NEW YORK CITY-Don’t look for Midtown Manhattan in a global list of the top 10 markets for office occupancy costs. It won’t be found in a list of the top 20, either. The most expensive office market in North America, Midtown comes in at 26th worldwide with an average occupancy cost (including rent and other expenses) of $66.59 per square foot as of Sept. 30. That’s a 4.5% year-over-year decline and just over one-third the $193.69 average per square foot commanded in London’s West End.

So says CB Richard Ellis in its semiannual Global Office Rents survey, released Wednesday. Of the 175 markets surveyed worldwide, 99 are in the same situation as Midtown Manhattan: i.e. their occupancy costs, led by rents, have fallen year over year.

Even so, with only a 1.3% average decline globally in the past 12 months, office rents are stabilizing, according to CBRE. That compares to a 6% year-over-decline the last time the survey was conducted, Dr. Raymond Torto, CBRE’s global chief economist, said on a New York-based conference call Wednesday.

“As everybody knows, global economic growth in the third quarter was what you might call subpar,” Torto said. “But if you look underneath the global average, there really is a tale of true recoveries that are occurring.”

He divided those recoveries into two categories: the “calm” economies of Europe and North America, and the “galloping ones” seen in the Asia Pacific region. Some of the gateway markets in the three regions surveyed by CBRE—EMEA, the Americas and Asia Pacific—have experienced double-digit rent growth year over year, even as 19 of the 175 markets surveyed saw their rents fall off by 10% or more.

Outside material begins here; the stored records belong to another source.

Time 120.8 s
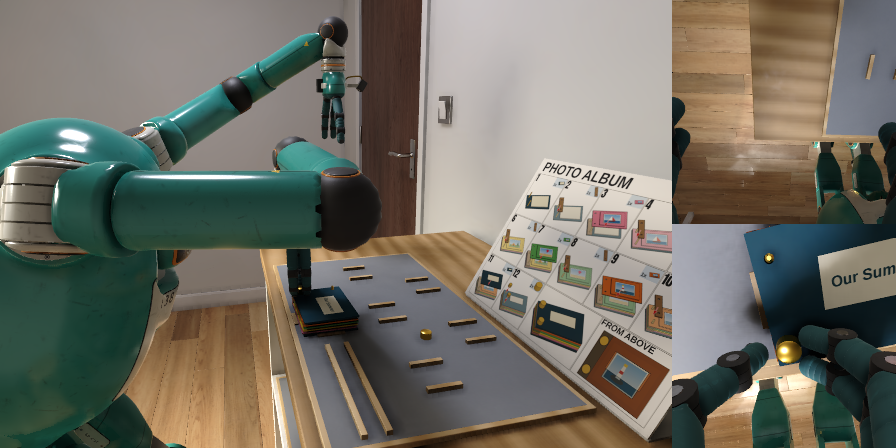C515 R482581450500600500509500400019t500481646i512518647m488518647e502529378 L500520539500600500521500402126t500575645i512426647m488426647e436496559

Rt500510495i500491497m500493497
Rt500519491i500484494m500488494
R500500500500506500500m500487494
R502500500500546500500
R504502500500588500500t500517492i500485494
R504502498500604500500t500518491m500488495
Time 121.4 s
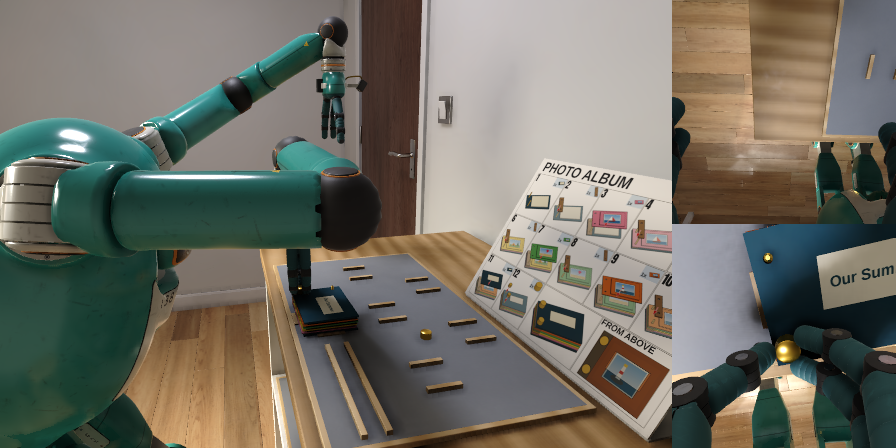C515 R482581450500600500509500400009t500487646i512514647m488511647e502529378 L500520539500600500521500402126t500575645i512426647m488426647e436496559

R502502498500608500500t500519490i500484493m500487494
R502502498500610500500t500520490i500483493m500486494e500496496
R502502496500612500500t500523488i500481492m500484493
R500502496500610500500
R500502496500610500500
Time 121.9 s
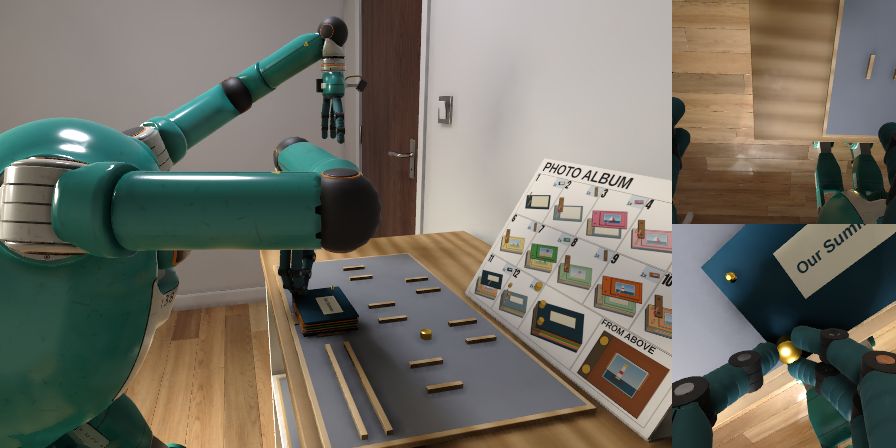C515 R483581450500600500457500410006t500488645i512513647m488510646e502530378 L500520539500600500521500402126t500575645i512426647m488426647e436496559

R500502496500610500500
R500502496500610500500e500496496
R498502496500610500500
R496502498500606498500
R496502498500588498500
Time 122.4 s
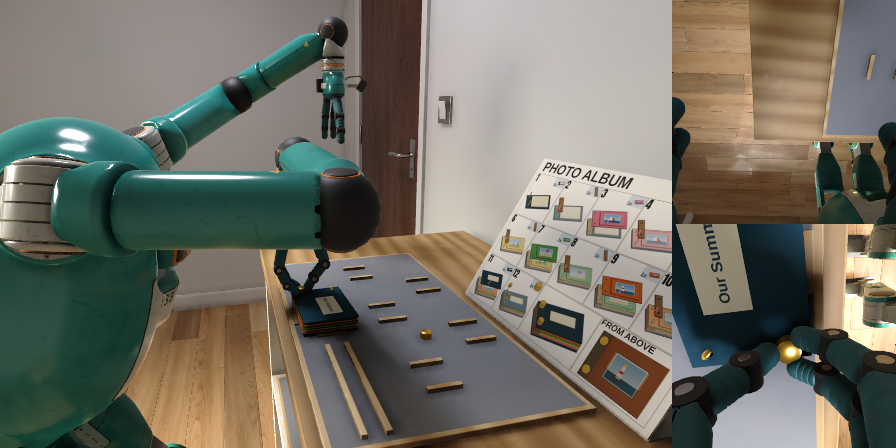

In fact, the regional acceleration or deceleration of rents in key markets points to the relative progress each region has made in terms of economic recovery. The “galloping” Asia Pacific region is home not only to three of the five most expensive office markets (Hong Kong’s Central CBD, Tokyo’s Inner Central district and Mumbai) but also some of the biggest percentage jumps in occupancy costs. Leading the way was Hong Kong Central CBD, up 34.2% in the past 12 months.

In the EMEA region, which holds 30 of the top 50 markets in terms of office occupier costs, the biggest year-over-year increase was managed by London City, up 17.5%, followed by Tel Aviv at 13.4%. At the other end of the spectrum, 28 EMEA markets experienced cost declines, led by markets that had been overbuilt, including Dubai (-12.5%) and Dublin (-12.4%).

As for the Americas, Brazil appears to be where the action is as far as rent growth is concerned. Sao Paolo and Rio de Janeiro rank ninth and 10th, respectively, among the world’s most expensive office markets, while also ranking third and fifth among the fastest-growing markets globally in terms of occupancy costs. In North America, the best performance was turned in by Atlanta, where occupancy costs rose 7% over a 12-month period.

Asked when North American office markets will start to catch up with other regions, Torto tells GlobeSt.com,  “We’re stabilizing in the United States. We anticipate that in 2011, rents will have stabilized and we’ll start to see some increases—of significance, actually—in the second half and into 2012.”